After acquisition, the input EEG signal can be represented as a time series $\mathbf{X}\in {\mathbb{R}}^{N_{ch}\times T}$, where $N_{ch}$ is the number of channels and T is the number of time samples acquired. The signal undergoes the first of a series of preprocessing steps. A filter bank comprising multiple ($B=9$) Chebyshev Type II band-pass filters is utilized, i.e., nine Chebyshev Type II filters, each one designed for a specific band, as described in [45]. Each filter has a 4 Hz-wide pass band, resulting in nine non-overlapping bands from 4 Hz to 40 Hz, denoted as ${\left\{(4b,4b+4)\right\}}_{b=1}^B$. The best bands are selected on a subject-by-subject basis during feature selection. The attenuation in the stop band is set to −20 dB, and the filter order is 4, achieving a sharp roll-off in the frequency response.

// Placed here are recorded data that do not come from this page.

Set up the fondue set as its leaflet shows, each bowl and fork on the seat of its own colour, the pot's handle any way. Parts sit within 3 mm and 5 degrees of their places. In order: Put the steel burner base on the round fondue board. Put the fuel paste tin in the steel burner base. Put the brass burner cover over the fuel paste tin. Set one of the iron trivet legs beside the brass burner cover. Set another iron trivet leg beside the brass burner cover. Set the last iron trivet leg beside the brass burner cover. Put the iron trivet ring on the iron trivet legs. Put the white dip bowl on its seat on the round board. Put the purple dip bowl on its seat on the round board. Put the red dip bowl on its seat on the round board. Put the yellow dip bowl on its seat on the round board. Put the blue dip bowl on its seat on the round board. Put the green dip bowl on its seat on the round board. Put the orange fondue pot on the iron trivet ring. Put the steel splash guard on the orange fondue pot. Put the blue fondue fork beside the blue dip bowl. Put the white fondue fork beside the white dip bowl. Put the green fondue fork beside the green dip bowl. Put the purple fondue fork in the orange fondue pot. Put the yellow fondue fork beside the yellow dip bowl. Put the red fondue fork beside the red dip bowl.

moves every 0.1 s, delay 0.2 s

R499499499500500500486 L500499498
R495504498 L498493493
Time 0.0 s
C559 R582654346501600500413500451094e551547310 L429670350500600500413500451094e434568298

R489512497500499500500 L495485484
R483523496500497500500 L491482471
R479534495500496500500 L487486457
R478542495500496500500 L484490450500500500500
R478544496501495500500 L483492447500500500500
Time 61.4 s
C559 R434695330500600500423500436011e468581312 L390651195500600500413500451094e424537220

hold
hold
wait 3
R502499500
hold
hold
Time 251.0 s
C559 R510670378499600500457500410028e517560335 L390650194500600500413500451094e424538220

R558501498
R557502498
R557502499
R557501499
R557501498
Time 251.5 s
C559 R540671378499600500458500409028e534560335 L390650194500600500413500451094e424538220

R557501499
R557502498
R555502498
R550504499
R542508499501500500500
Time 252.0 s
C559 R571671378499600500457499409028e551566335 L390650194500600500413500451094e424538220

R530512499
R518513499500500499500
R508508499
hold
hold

Thus, starting with an input signal $\mathbf{X}$, the result of the filtering is an output $\mathit{\chi }\in {\mathbb{R}}^{N_{ch}\times T\times B}$. The chosen band-pass frequency ranges allow for a stable frequency response and coverage of the 4–40 Hz range.

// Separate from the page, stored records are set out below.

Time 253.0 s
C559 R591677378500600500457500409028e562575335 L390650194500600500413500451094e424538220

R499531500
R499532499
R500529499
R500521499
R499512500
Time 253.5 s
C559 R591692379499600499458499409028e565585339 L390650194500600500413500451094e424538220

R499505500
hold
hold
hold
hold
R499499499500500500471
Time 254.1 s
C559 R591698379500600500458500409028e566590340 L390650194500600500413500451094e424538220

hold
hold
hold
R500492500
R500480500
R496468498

2.2. Feature Extraction: Common Spatial Pattern Algorithm

The CSP algorithm creates a reduced space to maximize the separability of labeled samples. Typically, CSP approaches are applied when two classes are present, but multi-class extensions are possible [48]. In this work, the one-versus-rest (OVR) approach is adopted [45], which allows for discrimination among an arbitrary number K of classes. In the OVR–CSP method, selecting m CSP components enables the construction of projection matrices $W_k^b\in {\mathbb{R}}^{N_{ch}\times 2m}$, one for each band b and for each class k, which can then be applied to the filtered data $\mathit{\chi }$. These projection matrices are derived from a sample set of labeled data (training set) during the training phase. Consequently, each filter band and class has an associated projection matrix $W_k^b$. In the transformed space, the first m CSP components have maximum variance associated with class k and minimum variance for the remaining classes, while the last m components have minimum variance for class k and maximum variance for others; see [45,48] for details.

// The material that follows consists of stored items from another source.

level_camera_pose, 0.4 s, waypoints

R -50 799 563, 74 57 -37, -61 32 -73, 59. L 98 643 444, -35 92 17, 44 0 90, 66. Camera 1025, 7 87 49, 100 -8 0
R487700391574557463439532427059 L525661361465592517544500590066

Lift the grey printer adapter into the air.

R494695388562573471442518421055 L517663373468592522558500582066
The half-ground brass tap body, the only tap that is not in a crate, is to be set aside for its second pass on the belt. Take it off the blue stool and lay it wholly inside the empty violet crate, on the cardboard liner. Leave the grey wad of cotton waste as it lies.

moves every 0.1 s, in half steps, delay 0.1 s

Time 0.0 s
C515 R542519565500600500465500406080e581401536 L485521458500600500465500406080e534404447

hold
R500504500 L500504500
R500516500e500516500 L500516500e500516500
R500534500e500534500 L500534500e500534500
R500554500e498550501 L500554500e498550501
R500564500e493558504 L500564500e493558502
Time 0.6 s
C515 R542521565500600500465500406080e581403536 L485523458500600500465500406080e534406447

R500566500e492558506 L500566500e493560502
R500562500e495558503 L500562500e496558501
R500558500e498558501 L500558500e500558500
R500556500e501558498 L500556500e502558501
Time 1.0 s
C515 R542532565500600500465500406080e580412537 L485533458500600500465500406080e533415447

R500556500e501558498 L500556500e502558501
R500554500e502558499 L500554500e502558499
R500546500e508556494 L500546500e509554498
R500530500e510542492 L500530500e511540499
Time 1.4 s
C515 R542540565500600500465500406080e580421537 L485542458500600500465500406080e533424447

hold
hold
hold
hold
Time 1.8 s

The N samples in the input set can be partitioned into K sets ${\left\{{\Pi }_k\right\}}_{k=1}^K$, where ${\Pi }_k$ denotes the sample set of the k-th class containing $N_k$ data points. For each band, selecting the samples ${\mathit{\chi }}_n$ belonging to class k, the class covariance matrix can be computed as

$$S_k={\displaystyle \frac{1}{N_k}}\sum _{{\mathit{\chi }}_n\in {\Pi }_k}{\mathit{\chi }}_n{\mathit{\chi }}_n^T$$

(1)

and the corresponding composite covariance matrix is $S={\sum }_k{S}_k$. The complete projection matrix $W_k$ is obtained by solving the eigenvalue decomposition problem:

$$S_k{W}_k=S{W}_k{\Lambda }_k$$

(2)

where ${\Lambda }_k$ is a diagonal matrix of the eigenvalues, sorted in ascending order, and $W_k$ consists of the corresponding eigenvectors. The final projection matrix $W_k^b$ is obtained by selecting the first m and the last m columns of $W_k$ (in the reported tests $m=2$, see [45]).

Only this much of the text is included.